In a startling discovery, I answered my door to find Old Saddy standing there with an armload of doughnut boxes. I of course allowed her to come in and when she did enter, she promptly dropped the boxes on Steve's lap and commenced to enter into a conversation with both bunnies. Afterward, she said goodbye and left me standing there awestruck as Steve and Greg selected their favorite doughnut, and chowed down. Apparently, Old Saddy can see and talk with my friends and I"m left wondering if it someway had something to do with a doughnut connection- some kind of Vulcan mind thing.

Now all of you don't forget tonight's ARMPIT rally as the new moose mounts and their riders are introduced to the community. ARMPIT is on alert for insurgents who might want to disrupt the meeting and anti-peanut butter bomb dog sniffers will be in attendance. Following the introduction there is a beanie and weenie eating contest, followed by loudest and creative fart and then best armpit-slapping music melody making competition. A square dance will follow with former Investigator Loyal Sidekick-Jeremy as caller. Don't miss it.

Turning to a somewhat somber note, make sure all of you know where your bomb shelters are in the event the Empire attacks. All military members will report immediately to their duty stations, but civilians will be directed to their assigned fall out shelters.

We're fighting for our independence, people and everyone of you is important! We will have our own ideas and choices about health care, education and who we will worship. We will not see our country collapsed by multi-billion dollar bailouts and gross recession because of misuse of funds by the executive branch... I could go on, but I must now turn to our station advertisement- bills have to be paid.

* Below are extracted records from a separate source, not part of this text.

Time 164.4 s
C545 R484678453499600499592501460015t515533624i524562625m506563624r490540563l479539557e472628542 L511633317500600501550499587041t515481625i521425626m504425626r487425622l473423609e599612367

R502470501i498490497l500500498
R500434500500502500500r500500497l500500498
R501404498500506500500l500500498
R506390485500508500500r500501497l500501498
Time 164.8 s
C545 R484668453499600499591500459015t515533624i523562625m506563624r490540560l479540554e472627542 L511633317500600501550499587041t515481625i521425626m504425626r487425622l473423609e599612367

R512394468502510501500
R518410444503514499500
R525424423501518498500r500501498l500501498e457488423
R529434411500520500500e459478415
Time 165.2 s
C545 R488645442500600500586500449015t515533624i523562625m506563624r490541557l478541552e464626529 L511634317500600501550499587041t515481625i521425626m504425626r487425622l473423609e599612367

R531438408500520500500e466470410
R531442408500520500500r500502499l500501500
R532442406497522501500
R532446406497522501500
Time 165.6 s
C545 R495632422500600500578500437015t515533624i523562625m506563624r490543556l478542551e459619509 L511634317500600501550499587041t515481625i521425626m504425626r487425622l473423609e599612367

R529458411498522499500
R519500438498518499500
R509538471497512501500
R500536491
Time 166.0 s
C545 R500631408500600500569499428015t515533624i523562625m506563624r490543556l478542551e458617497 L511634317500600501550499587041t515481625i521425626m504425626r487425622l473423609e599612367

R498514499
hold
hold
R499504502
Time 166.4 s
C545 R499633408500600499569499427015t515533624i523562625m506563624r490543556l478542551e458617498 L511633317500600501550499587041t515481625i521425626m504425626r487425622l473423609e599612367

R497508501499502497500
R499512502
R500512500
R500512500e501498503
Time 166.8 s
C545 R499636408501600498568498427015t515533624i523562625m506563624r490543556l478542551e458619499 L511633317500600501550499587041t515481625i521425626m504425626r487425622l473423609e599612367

Now for the best in culinary treats, drive down to the Moose Pass Drive-In and Cafe. Sit in your car while beautiful young ladies on roller-skates bring your lip-sucking and mouth-drooling dinner-spread right to your vehicle at no extra cost. Dine on one of our roadkill specials, flavored in secret sauces created by Old Saddy herself. Dinner hours run between 4 pm to 9 pm, but the after hour specials can still elevate your pallet to a new level and each special comes with a freshly made chocolate doughnut. See you there!